A 13-month-old toddler found virtually frozen and clinically dead after she wandered outside on a freezing Canadian night has survived the ordeal without brain damage according to her doctors. Dr. Allan De Caen, one of the doctors who treated the baby girl, is calling it a miracle. The identities of the child and her mother have not been released.

The 13-month-old girl dressed only in a diaper, woke up in the middle of the night and went out a back door that was not secured. Her mother awoke at 3 in the morning to find her daughter missing. After a frantic search, she found her 45 minutes later, lying face down in the snow with her hands curled underneath her body.

When she was found, the baby's body temperature was 60.8 degrees Fahrenheit (16 degrees Celsius).
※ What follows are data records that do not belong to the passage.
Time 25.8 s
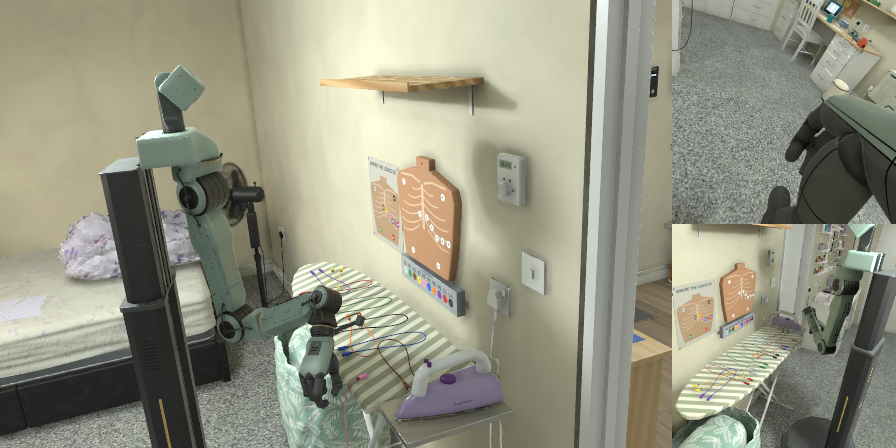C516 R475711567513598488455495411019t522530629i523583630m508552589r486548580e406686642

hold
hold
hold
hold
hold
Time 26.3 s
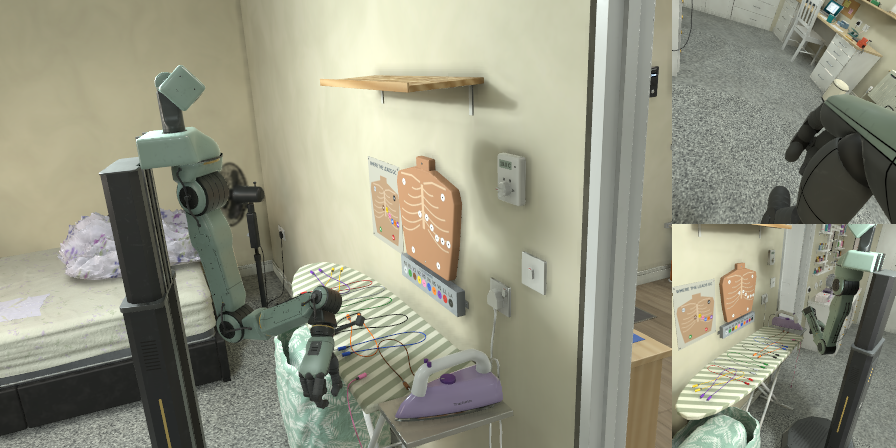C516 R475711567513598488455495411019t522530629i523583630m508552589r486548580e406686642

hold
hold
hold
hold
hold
Her toes were frozen together and responding paramedics had trouble getting a breathing tube into the child's throat because her mouth was frozen shut.

De Caen is a pediatric intensive care specialist at Stollery Children's Hospital in Edmonton, Canada. He called the little girl's survival a "miracle." "I think to be fair I'm using the word miracle now," says De Caen.
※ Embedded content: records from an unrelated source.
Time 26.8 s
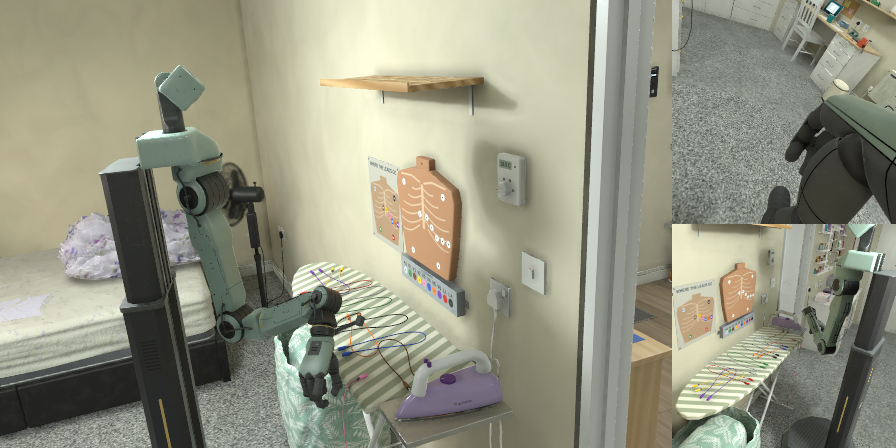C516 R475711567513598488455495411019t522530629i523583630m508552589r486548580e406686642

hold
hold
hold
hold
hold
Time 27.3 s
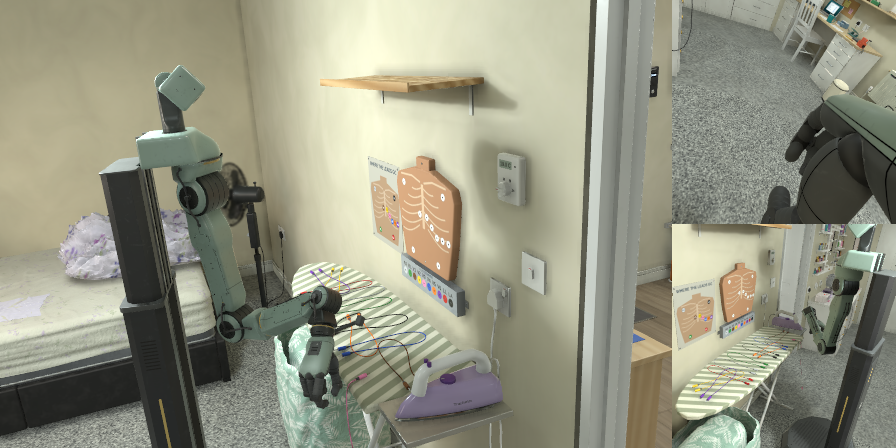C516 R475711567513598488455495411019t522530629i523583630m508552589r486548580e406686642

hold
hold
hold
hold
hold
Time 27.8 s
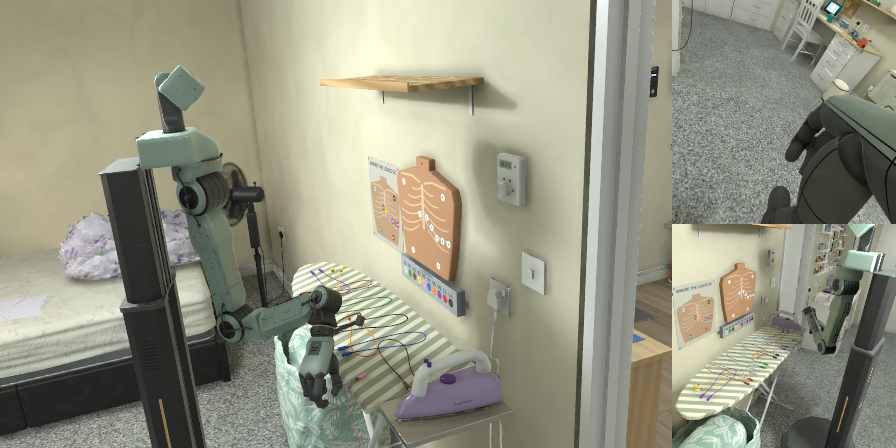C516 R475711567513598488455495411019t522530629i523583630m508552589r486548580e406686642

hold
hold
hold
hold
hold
De Caen says her heart stopped beating for 2 hours. A police detective who investigated the case said the girl was "frozen solid" when she was discovered.
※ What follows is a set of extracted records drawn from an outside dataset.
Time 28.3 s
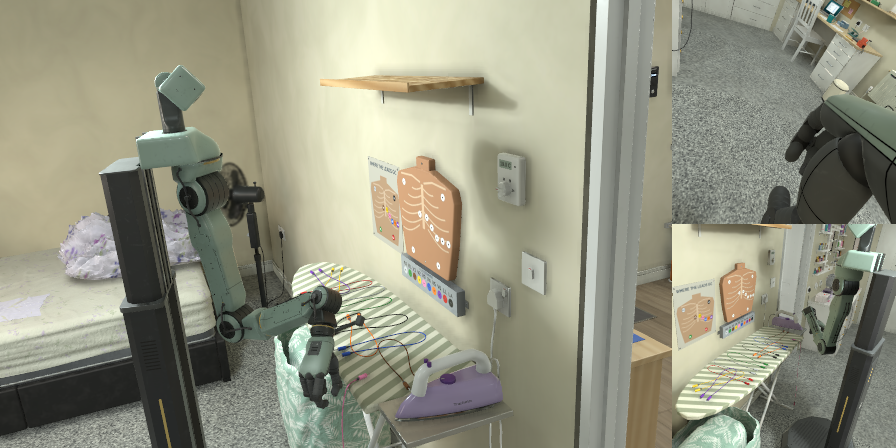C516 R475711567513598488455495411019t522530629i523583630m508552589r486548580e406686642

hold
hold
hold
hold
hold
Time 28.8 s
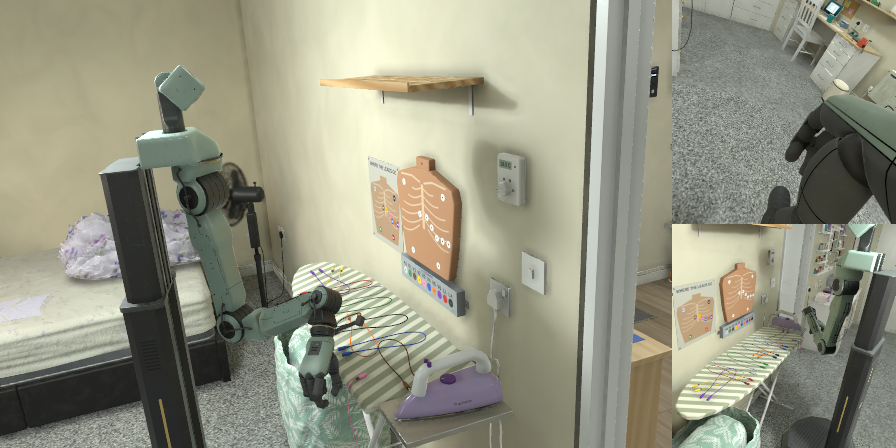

It was minus 4 degrees Fahrenheit (-20 degrees Celsius) outside where the girl was found. De Caen says when the baby arrived at the hospital she had no vital signs and was not breathing.

The doctors began attempts to resuscitate: 90 minutes later, she had warmed up a few degrees and her heart had started to pump on it's own.

A team of eight doctors and 15 nurses worked on the child. Within hours she was opening her eyes and moving around, acting like a very sick 1-year-old. She is no longer on a breathing tube and is receiving morphine to help with pain. Her hands and feet are bandaged and a plastic surgeon is keeping an eye on her.

The baby girl, her 2-year-old sister, and her mother were all overnight guests at a friend's home. She celebrated her birthday last week. Originally, the police considered criminal charges, but they say they have ruled that out at this point. They are now calling it a tragic accident.

De Caen says the girl still has a long recovery ahead. She suffered extensive frostbite injuries that will require careful attention. Plastic surgeons are watching her progress carefully.

The doctor calls this the most extreme case of surviving the cold that he has seen. Only three or four children in the world have survived such low body temperatures according to De Caen.

This case has had quite an impact on the medical team who fought to save the little girl. It has been an emotional and rewarding experience according to some. "The mood in the unit definitely went up a notch or two when she woke up," says nursing manager Brigitte Martens. "It was wonderful."